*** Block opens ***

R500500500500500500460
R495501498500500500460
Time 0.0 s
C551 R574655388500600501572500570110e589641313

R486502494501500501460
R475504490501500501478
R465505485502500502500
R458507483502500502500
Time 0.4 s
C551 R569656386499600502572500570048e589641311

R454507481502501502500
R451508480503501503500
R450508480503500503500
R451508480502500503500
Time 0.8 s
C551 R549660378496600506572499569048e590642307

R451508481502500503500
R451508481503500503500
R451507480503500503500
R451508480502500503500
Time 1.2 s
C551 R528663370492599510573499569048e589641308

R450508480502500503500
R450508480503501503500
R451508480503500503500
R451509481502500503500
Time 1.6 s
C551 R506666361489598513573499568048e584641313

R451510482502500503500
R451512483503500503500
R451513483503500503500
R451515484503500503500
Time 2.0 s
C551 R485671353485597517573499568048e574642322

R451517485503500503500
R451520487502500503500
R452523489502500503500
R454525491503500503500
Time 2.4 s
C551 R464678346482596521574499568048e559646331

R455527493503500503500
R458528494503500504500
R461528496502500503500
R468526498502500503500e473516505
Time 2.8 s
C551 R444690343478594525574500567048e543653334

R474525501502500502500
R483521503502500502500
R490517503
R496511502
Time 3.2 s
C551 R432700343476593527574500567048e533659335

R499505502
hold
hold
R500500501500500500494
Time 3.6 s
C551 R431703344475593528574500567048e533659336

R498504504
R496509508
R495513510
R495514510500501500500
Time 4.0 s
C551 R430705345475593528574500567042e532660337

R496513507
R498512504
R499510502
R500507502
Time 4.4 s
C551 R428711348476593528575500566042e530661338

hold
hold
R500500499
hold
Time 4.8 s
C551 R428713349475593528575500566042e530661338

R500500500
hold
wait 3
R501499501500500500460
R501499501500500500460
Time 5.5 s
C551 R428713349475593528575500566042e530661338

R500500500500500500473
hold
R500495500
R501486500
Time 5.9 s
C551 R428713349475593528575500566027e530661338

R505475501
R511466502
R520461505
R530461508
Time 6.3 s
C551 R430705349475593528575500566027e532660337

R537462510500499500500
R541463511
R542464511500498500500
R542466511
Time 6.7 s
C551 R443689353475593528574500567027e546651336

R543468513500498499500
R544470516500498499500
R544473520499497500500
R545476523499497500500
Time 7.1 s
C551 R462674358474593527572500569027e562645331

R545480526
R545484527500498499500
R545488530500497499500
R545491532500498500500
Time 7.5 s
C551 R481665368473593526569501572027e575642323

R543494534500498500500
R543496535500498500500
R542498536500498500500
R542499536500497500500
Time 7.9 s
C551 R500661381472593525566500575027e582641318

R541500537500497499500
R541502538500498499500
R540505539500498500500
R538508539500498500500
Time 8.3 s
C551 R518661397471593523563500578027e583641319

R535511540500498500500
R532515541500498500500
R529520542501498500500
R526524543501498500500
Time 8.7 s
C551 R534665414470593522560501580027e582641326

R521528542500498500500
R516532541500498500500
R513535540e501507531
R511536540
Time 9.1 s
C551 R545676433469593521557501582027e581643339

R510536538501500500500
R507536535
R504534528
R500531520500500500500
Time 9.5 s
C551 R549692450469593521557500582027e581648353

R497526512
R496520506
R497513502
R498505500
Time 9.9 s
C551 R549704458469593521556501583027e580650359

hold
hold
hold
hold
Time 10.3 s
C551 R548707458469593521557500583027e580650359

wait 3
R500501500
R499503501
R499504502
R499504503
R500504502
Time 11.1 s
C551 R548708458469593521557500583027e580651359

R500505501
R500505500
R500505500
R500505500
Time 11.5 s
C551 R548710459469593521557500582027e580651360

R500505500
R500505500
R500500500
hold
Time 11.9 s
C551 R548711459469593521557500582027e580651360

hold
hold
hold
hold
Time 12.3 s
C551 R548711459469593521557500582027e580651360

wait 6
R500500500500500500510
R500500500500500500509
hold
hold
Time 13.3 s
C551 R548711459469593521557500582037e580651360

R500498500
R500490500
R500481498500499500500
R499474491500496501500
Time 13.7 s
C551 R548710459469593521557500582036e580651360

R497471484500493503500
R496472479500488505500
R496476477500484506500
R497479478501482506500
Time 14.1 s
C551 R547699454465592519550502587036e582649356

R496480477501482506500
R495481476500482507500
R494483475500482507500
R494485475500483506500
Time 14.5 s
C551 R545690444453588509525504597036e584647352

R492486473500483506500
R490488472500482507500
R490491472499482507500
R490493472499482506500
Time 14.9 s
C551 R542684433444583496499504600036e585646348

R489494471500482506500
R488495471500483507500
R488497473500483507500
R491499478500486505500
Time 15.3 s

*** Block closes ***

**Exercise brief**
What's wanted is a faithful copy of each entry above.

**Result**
R500500500500500500460
R495501498500500500460
Time 0.0 s
C551 R574655388500600501572500570110e589641313

R486502494501500501460
R475504490501500501478
R465505485502500502500
R458507483502500502500
Time 0.4 s
C551 R569656386499600502572500570048e589641311

R454507481502501502500
R451508480503501503500
R450508480503500503500
R451508480502500503500
Time 0.8 s
C551 R549660378496600506572499569048e590642307

R451508481502500503500
R451508481503500503500
R451507480503500503500
R451508480502500503500
Time 1.2 s
C551 R528663370492599510573499569048e589641308

R450508480502500503500
R450508480503501503500
R451508480503500503500
R451509481502500503500
Time 1.6 s
C551 R506666361489598513573499568048e584641313

R451510482502500503500
R451512483503500503500
R451513483503500503500
R451515484503500503500
Time 2.0 s
C551 R485671353485597517573499568048e574642322

R451517485503500503500
R451520487502500503500
R452523489502500503500
R454525491503500503500
Time 2.4 s
C551 R464678346482596521574499568048e559646331

R455527493503500503500
R458528494503500504500
R461528496502500503500
R468526498502500503500e473516505
Time 2.8 s
C551 R444690343478594525574500567048e543653334

R474525501502500502500
R483521503502500502500
R490517503
R496511502
Time 3.2 s
C551 R432700343476593527574500567048e533659335

R499505502
hold
hold
R500500501500500500494
Time 3.6 s
C551 R431703344475593528574500567048e533659336

R498504504
R496509508
R495513510
R495514510500501500500
Time 4.0 s
C551 R430705345475593528574500567042e532660337

R496513507
R498512504
R499510502
R500507502
Time 4.4 s
C551 R428711348476593528575500566042e530661338

hold
hold
R500500499
hold
Time 4.8 s
C551 R428713349475593528575500566042e530661338

R500500500
hold
wait 3
R501499501500500500460
R501499501500500500460
Time 5.5 s
C551 R428713349475593528575500566042e530661338

R500500500500500500473
hold
R500495500
R501486500
Time 5.9 s
C551 R428713349475593528575500566027e530661338

R505475501
R511466502
R520461505
R530461508
Time 6.3 s
C551 R430705349475593528575500566027e532660337

R537462510500499500500
R541463511
R542464511500498500500
R542466511
Time 6.7 s
C551 R443689353475593528574500567027e546651336

R543468513500498499500
R544470516500498499500
R544473520499497500500
R545476523499497500500
Time 7.1 s
C551 R462674358474593527572500569027e562645331

R545480526
R545484527500498499500
R545488530500497499500
R545491532500498500500
Time 7.5 s
C551 R481665368473593526569501572027e575642323

R543494534500498500500
R543496535500498500500
R542498536500498500500
R542499536500497500500
Time 7.9 s
C551 R500661381472593525566500575027e582641318

R541500537500497499500
R541502538500498499500
R540505539500498500500
R538508539500498500500
Time 8.3 s
C551 R518661397471593523563500578027e583641319

R535511540500498500500
R532515541500498500500
R529520542501498500500
R526524543501498500500
Time 8.7 s
C551 R534665414470593522560501580027e582641326

R521528542500498500500
R516532541500498500500
R513535540e501507531
R511536540
Time 9.1 s
C551 R545676433469593521557501582027e581643339

R510536538501500500500
R507536535
R504534528
R500531520500500500500
Time 9.5 s
C551 R549692450469593521557500582027e581648353

R497526512
R496520506
R497513502
R498505500
Time 9.9 s
C551 R549704458469593521556501583027e580650359

hold
hold
hold
hold
Time 10.3 s
C551 R548707458469593521557500583027e580650359

wait 3
R500501500
R499503501
R499504502
R499504503
R500504502
Time 11.1 s
C551 R548708458469593521557500583027e580651359

R500505501
R500505500
R500505500
R500505500
Time 11.5 s
C551 R548710459469593521557500582027e580651360

R500505500
R500505500
R500500500
hold
Time 11.9 s
C551 R548711459469593521557500582027e580651360

hold
hold
hold
hold
Time 12.3 s
C551 R548711459469593521557500582027e580651360

wait 6
R500500500500500500510
R500500500500500500509
hold
hold
Time 13.3 s
C551 R548711459469593521557500582037e580651360

R500498500
R500490500
R500481498500499500500
R499474491500496501500
Time 13.7 s
C551 R548710459469593521557500582036e580651360

R497471484500493503500
R496472479500488505500
R496476477500484506500
R497479478501482506500
Time 14.1 s
C551 R547699454465592519550502587036e582649356

R496480477501482506500
R495481476500482507500
R494483475500482507500
R494485475500483506500
Time 14.5 s
C551 R545690444453588509525504597036e584647352

R492486473500483506500
R490488472500482507500
R490491472499482507500
R490493472499482506500
Time 14.9 s
C551 R542684433444583496499504600036e585646348

R489494471500482506500
R488495471500483507500
R488497473500483507500
R491499478500486505500
Time 15.3 s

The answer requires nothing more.